La tragedia que envuelve la desaparición y posterior hallazgo de los restos de Jonathan Estrada Vázquez ha conmocionado a la comunidad de Berriozábal, Chiapas, y ha puesto bajo la lupa, una vez más, las deficiencias y posibles actos de corrupción que plagan el sistema de búsqueda de personas desaparecidas en el país. El dolor de la familia Estrada, palpable en el velorio realizado este martes, se mezcla con la indignación ante la inoperancia y las presuntas irregularidades cometidas por las autoridades durante el proceso de búsqueda. La denuncia de Magdalena Estrada, hermana de Jonathan, sobre la solicitud de 30 tamales – una petición absurda e indignante – a cambio de “agilizar” la búsqueda, deja al descubierto la deshumanización y la falta de ética de algunos elementos de la Fiscalía. Este tipo de actos no solo revictimiza a la familia, sino que erosiona la confianza en las instituciones encargadas de impartir justicia y brindar apoyo a quienes sufren la desaparición de un ser querido.
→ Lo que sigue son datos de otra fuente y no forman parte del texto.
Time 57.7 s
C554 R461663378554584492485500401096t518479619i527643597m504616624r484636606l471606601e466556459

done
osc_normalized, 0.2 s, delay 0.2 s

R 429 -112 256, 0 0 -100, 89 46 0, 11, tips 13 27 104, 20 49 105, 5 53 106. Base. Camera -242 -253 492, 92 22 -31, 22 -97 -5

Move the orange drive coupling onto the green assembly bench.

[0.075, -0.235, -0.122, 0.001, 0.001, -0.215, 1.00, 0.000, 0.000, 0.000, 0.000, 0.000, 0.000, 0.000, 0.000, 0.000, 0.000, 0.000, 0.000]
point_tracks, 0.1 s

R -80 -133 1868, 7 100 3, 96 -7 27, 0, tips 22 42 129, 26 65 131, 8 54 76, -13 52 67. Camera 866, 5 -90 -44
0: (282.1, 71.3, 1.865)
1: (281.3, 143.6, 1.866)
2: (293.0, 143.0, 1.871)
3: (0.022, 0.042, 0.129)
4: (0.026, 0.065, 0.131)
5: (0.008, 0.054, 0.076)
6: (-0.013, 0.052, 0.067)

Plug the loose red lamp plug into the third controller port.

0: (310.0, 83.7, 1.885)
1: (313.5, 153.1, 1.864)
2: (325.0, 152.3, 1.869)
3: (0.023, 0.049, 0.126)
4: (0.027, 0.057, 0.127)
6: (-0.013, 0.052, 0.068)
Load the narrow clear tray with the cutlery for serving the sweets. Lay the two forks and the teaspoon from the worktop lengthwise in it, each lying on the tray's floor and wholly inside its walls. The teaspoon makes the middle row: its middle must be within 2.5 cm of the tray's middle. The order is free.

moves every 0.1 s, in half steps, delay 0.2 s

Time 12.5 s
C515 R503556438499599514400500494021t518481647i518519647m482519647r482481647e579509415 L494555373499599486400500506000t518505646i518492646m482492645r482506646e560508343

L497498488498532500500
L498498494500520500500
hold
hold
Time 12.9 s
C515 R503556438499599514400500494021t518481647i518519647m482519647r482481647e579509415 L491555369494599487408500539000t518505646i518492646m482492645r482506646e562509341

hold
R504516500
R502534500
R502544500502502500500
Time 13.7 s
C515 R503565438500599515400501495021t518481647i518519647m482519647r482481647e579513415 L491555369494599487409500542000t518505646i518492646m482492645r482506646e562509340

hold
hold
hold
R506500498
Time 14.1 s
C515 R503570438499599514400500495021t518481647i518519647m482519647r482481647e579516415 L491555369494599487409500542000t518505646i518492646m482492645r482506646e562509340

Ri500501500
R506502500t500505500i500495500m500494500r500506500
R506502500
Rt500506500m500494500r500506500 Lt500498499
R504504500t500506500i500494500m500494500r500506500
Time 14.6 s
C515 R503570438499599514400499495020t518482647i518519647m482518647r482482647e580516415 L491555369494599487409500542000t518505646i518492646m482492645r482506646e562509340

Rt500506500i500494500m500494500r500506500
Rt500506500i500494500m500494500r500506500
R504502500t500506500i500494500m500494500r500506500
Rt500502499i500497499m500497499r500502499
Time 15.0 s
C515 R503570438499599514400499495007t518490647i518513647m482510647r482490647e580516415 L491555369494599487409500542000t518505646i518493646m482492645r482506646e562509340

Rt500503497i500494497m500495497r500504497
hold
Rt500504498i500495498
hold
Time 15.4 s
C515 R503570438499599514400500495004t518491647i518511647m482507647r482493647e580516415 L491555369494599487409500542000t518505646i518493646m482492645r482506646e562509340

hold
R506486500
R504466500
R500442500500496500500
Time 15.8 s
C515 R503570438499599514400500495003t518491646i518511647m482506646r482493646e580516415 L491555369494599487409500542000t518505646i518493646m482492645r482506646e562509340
Más allá de la anécdota de los tamales, que por sí sola es aberrante, se suman otras inconsistencias que empañan aún más la investigación. La ropa encontrada junto a los restos, que no correspondía a la talla ni complexión de Jonathan, siembra la duda sobre la diligencia y la transparencia de las autoridades en el manejo del caso. ¿Se trató de una negligencia? ¿De un intento de manipular la escena? Estas preguntas, que aún no tienen respuesta, exigen una investigación exhaustiva y transparente que esclarezca los hechos y deslinde responsabilidades. La aceptación de los resultados por parte de la familia, motivada por el deseo de dar un cierre a su dolor y encontrar un mínimo de paz, no exime a las autoridades de su obligación de investigar a fondo y sancionar a los responsables de cualquier irregularidad.

El caso de Jonathan no es un caso aislado. Forma parte de una dolorosa estadística de desaparecidos en el país, una realidad que exige una respuesta contundente por parte del Estado. La lucha incansable del Colectivo de Madres en Resistencia, que acompañó a la familia Estrada en su búsqueda, es un testimonio de la fuerza y la solidaridad que nacen del dolor compartido. Su voz, que se alza para exigir justicia y verdad, representa la voz de miles de familias que viven la misma angustia y que claman por un sistema de búsqueda eficaz, transparente y humano.

La impunidad no puede ser la norma. Es imperativo que las autoridades asuman su responsabilidad y garanticen que casos como el de Jonathan no se repitan. La justicia no solo implica encontrar a los desaparecidos, sino también investigar las circunstancias de su desaparición, sancionar a los responsables y brindar apoyo integral a las familias. Asimismo, es fundamental fortalecer los mecanismos de prevención y atención a las denuncias de desaparición, dotando a las instituciones de los recursos necesarios y promoviendo la capacitación y sensibilización del personal encargado de estas tareas. La sociedad civil también tiene un papel crucial que desempeñar, exigiendo rendición de cuentas a las autoridades y apoyando a las familias de las víctimas en su búsqueda de verdad y justicia. Solo a través de un esfuerzo conjunto podremos construir un país donde el derecho a la vida y la integridad personal sean una realidad para todos. No podemos permitir que la tragedia de Jonathan y de tantos otros desaparecidos quede en el olvido. Su memoria nos obliga a seguir luchando por un México más justo y seguro.